Las caries son zonas dañadas de forma permanente en la superficie de los dientes que se convierten en pequeñas aberturas u orificios. Las caries se producen a causa de una combinación de factores, como bacterias en la boca, ingesta frecuente de tentempiés, bebidas azucaradas y limpieza dental deficiente.

Las caries dentales son uno de los problemas de salud más frecuentes en el mundo. Aparecen con especial frecuencia en los niños, adolescentes y adultos mayores. Sin embargo, todas las personas que tienen dientes pueden tener caries, incluso los bebés.

  • Dolor de muelas, dolor repentino o dolor que se produce sin causa aparente.
  • Sensibilidad en los dientes.
  • Dolor leve a agudo cuando comes o bebes algo dulce, caliente o frío.
  • Agujeros u hoyos visibles en los dientes.
  • Manchado marrón, negro o blanco en cualquier superficie de un diente.
  • Dolor cuando muerdes.
Las caries dentales son un proceso que ocurre con el tiempo. Así es cómo se forman las caries dentales: Formación de placa: La placa dental es una película transparente pegajosa que recubre los dientes. Se genera por comer muchos azúcares y almidones además no lavarse bien los dientes.
Ataques de placa: Los ácidos de la placa eliminan los minerales del esmalte externo y duro de los dientes.
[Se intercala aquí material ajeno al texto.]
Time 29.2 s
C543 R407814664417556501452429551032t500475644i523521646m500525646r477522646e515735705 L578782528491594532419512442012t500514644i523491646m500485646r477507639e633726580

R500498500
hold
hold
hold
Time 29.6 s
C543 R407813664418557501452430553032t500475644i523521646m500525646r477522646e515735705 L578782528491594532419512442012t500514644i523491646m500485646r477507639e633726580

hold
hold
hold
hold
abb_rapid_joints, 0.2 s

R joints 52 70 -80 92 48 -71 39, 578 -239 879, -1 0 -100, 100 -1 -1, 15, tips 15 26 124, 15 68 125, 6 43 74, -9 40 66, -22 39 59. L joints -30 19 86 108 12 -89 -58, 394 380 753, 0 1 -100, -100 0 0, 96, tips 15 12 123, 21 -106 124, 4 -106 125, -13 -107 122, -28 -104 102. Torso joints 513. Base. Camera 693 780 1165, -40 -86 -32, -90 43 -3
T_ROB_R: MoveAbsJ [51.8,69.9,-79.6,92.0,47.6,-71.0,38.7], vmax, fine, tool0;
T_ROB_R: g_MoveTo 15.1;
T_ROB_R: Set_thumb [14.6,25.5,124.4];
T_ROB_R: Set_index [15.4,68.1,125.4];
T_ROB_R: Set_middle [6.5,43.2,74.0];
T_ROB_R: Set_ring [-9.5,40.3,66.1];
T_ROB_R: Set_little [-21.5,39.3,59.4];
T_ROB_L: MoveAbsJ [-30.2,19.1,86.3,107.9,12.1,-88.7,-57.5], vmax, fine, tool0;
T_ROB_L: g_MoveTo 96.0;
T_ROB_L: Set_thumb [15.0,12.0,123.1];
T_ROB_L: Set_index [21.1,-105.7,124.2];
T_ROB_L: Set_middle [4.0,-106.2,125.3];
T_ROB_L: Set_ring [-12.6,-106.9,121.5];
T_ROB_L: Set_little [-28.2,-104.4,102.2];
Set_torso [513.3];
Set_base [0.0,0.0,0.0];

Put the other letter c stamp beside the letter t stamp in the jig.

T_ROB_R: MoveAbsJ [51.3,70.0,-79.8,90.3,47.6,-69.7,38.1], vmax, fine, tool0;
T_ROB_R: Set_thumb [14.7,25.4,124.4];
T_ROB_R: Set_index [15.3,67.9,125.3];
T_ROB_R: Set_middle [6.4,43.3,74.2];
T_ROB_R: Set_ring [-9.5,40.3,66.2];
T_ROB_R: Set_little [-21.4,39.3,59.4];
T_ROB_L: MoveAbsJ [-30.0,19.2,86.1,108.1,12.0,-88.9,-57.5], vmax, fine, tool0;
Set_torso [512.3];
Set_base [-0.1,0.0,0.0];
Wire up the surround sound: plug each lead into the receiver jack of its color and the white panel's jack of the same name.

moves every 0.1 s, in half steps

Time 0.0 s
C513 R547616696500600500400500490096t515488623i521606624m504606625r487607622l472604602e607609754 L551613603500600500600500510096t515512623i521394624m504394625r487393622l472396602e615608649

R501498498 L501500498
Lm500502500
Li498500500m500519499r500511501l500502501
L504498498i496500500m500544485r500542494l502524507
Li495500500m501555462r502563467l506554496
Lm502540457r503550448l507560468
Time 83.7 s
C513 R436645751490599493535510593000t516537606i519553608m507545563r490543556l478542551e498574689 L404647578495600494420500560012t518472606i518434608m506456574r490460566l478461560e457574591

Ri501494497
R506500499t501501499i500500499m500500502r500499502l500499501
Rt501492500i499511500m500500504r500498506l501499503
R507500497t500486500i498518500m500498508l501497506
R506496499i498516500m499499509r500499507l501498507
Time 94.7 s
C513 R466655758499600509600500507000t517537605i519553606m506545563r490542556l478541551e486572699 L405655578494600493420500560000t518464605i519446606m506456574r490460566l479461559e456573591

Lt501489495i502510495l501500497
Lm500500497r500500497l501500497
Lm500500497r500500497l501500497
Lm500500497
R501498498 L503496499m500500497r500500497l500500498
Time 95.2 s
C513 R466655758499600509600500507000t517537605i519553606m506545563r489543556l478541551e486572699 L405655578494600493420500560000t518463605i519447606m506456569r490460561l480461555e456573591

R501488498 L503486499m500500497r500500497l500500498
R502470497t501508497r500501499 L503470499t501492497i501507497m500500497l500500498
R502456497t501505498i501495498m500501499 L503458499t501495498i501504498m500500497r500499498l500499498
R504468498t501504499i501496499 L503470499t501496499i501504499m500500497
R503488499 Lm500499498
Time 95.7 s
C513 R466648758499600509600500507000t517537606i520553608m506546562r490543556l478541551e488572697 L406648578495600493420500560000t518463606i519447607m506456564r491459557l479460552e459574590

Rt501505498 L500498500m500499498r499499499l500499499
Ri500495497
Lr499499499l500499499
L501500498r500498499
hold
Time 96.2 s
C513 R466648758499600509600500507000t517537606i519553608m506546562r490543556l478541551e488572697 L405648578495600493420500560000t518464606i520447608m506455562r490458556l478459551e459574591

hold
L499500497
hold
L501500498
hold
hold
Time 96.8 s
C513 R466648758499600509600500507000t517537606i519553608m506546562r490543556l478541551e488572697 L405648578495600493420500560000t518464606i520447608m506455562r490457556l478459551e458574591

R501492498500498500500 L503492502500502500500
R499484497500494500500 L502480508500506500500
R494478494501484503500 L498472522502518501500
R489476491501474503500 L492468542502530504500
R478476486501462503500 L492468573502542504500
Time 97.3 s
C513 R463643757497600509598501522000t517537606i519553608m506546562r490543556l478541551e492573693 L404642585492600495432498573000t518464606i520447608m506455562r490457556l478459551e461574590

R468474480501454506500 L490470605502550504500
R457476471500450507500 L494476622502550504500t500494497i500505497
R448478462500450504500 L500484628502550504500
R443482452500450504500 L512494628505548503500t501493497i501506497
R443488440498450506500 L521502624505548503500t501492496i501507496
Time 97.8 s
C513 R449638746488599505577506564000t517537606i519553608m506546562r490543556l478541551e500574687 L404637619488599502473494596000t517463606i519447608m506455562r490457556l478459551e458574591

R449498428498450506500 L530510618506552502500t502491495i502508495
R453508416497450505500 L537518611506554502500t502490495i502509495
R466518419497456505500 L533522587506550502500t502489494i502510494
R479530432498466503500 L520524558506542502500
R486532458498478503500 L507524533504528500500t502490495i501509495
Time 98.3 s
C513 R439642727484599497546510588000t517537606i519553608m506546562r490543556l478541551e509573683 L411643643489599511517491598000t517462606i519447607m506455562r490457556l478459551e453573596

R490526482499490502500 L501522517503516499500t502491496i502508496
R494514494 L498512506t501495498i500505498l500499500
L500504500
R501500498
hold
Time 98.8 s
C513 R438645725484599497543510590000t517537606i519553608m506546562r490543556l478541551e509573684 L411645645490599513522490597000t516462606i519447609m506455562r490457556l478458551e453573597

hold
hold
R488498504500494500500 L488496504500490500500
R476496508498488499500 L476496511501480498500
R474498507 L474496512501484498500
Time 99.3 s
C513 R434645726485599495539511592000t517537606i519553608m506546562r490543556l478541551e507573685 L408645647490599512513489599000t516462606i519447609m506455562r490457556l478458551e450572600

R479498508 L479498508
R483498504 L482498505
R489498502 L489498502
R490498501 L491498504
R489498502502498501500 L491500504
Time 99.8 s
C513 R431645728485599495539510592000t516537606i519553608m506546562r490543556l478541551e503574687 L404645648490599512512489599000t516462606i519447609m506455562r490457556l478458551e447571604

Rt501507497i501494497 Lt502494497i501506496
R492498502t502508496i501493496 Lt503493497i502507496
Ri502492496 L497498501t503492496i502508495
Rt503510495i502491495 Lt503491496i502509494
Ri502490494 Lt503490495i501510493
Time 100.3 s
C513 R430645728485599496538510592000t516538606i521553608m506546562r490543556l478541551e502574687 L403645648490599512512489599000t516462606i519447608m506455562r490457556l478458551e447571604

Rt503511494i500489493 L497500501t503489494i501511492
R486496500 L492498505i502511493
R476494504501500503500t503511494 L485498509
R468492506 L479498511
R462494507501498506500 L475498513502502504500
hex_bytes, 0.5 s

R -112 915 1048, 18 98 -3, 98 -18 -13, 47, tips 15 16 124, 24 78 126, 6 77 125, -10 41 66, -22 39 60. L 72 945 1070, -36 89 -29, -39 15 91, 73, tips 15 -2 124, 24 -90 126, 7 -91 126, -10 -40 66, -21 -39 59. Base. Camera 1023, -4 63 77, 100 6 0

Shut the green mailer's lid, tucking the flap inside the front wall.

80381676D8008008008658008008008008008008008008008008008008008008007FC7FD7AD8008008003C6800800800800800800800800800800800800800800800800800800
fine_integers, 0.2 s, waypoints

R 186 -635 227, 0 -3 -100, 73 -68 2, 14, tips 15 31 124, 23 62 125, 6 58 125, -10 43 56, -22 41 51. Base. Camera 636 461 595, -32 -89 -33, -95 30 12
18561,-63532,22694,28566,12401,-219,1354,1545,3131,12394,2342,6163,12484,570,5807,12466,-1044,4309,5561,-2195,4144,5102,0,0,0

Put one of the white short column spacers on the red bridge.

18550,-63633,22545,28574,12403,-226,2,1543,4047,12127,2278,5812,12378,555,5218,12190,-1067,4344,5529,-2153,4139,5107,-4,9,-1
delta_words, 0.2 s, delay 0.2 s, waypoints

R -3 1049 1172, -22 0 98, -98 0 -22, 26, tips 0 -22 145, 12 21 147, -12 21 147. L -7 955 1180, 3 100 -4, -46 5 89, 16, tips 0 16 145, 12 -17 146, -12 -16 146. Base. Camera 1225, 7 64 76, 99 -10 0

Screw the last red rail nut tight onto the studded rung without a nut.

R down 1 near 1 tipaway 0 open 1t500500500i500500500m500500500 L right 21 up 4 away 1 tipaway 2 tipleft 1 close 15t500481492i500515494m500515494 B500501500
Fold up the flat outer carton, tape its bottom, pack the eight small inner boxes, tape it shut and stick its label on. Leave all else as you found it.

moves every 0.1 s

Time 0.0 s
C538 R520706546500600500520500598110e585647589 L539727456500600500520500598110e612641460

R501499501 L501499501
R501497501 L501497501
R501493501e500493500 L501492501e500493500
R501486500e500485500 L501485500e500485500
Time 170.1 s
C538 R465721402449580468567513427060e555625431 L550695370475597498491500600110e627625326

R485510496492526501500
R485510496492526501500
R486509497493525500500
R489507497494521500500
Esta erosión provoca aberturas u orificios diminutos en el esmalte, la primera etapa de las caries. Una vez que se desgastan partes del esmalte, las bacterias y el ácido llegan a la siguiente capa de los dientes, denominada «dentina». La dentina tiene pequeños tubos que se comunican directamente con el nervio del diente y provocan sensibilidad.
Destrucción continua: A medida que se forman las caries dentales, las bacterias y el ácido continúan su marcha a través de los dientes, trasladándose luego al material interior del diente (pulpa) que contiene nervios y vasos sanguíneos. La pulpa se inflama e irrita a causa de las bacterias. Dado que no hay espacio para que la inflamación se expanda en el interior de un diente, el nervio se oprime, lo que provoca dolor.
Las caries dentales son tan frecuentes que es posible que no les des importancia. Es posible que pienses que no importa si los niños tienen caries en los dientes de leche. Sin embargo, las caries dentales pueden tener complicaciones graves y duraderas, incluso para aquellos niños que aún no tienen los dientes permanentes. Las complicaciones de las caries pueden comprender:
  • Absceso dental.
  • Inflamación o pus alrededor de un diente.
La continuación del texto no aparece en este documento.